Fyctia
Chapitre 8
Vendredi
Diego eut un violent coup de chaud. Ses yeux allaient et venaient sur les mêmes phrases, les mêmes mots, traquant la moindre faute de frappe, priant pour une erreur de lecture. N’importe quoi, pourvu que rien de tout ceci ne fut réel. Perte de temps, sa vue ne le trompait pas, et se pincer ou se coller une baffe ne le ramènerait pas à une autre réalité que celle-ci.
Lieutenant Martinez. Incapacité.
Tels les nombres d’un calcul simple, les mots s’entremêlaient pour former le résultat d’une triste évidence : Lieutenant Incapacité.
Source proche de l’enquête.
Nul besoin d’être flic ou devin pour porter des soupçons sur une personne en particulier. Une saloperie de personne. Diego leva le nez de l’article, le souffle rapide, et roula des yeux sur ses collègues qu’il épiait derrière les stores de sa fenêtre, à la recherche de la bonne proie. La source. Et, que faire lorsqu’il l’aura piégée ? Mille façons de lui régler ses comptes s’offraient à lui. Démembrer, lapider, broyer, immoler, tronçonner… Assorties à mille armes possibles. Crosse, acide, étau, sac-poubelle, pitbull… Pourquoi ne pas lui arracher les yeux, tiens ? L’inspiration venait.

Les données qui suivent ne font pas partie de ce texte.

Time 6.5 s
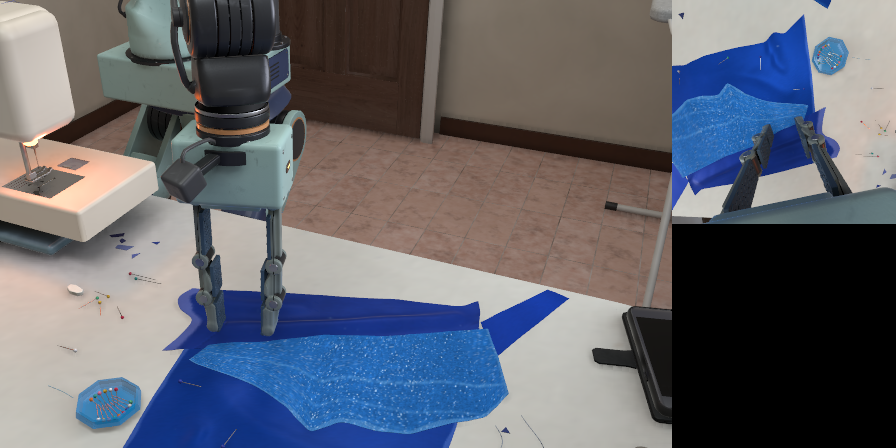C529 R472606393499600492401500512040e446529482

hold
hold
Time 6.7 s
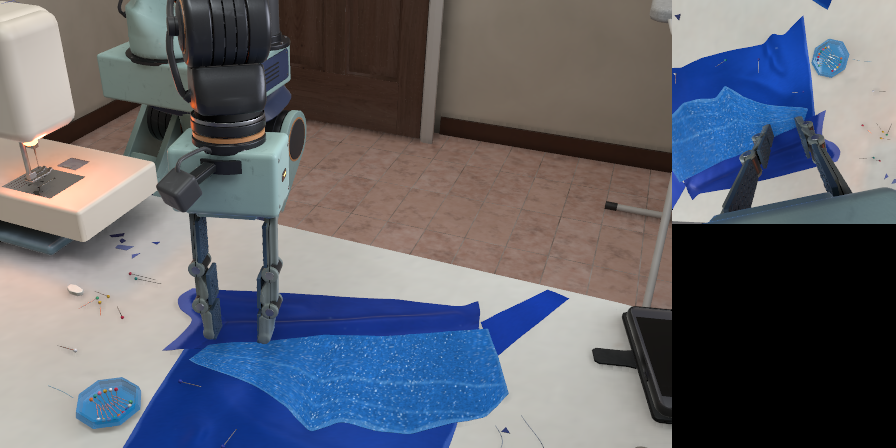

- Martinez, je veux vous voir dans cinq minutes.
Tiré de sa rêverie de manière abrupte, Diego fixa son patron avec le regard penaud du gamin pris la main dans la culotte. Plus qu’un ordre, cela sonnait comme une question de vie ou de mort. Le compte à rebours était lancé, il allait devoir remettre son délit de conspiration à plus tard. Cinq minutes. Le temps de quoi, faire une furtive prière ou pisser un coup, mais sûrement pas de se préparer à une… petite remontrance. Martinez finit par sortir de son bureau. Il ne se sentait pas du tout concerné par ce silence soudain qui s’était abattu dans la salle des opérations, comme une hache sur le cou d’un agneau. Certains osaient défier son regard, d’autres feignaient la reprise d’une activité prenante, mais tous avaient en leur possession (sur les tables, les genoux, étalé ou plié) le journal de l’opprobre. L’air de rien, Diego traversa la pièce avec l’assurance d’un dompteur pénétrant dans la cage aux lions. Il essayait surtout de contenir sa fureur, cette fièvre qu’il sentait sur le point d’entrer en éruption. Allez tous vous faire foutre ! bouillonnait-il.
Quittant les lieux après les avoir insultés en pensée, Martinez devait encore braver le couloir peuplé d’autres confrères où, là aussi, il eut droit à la minute de silence qui précède un hommage funéraire. Et, au bout de ce couloir, une porte. Ornée d’une plaque dorée qui mentionnait le nom du bourreau se cachant derrière. Sans se retourner pour s’assurer que les hommes ne lui faisaient pas un bras d’honneur, ou que les femmes mataient bien ses fesses, Diego campa un moment devant la porte close. Son humeur était plutôt au sarcasme.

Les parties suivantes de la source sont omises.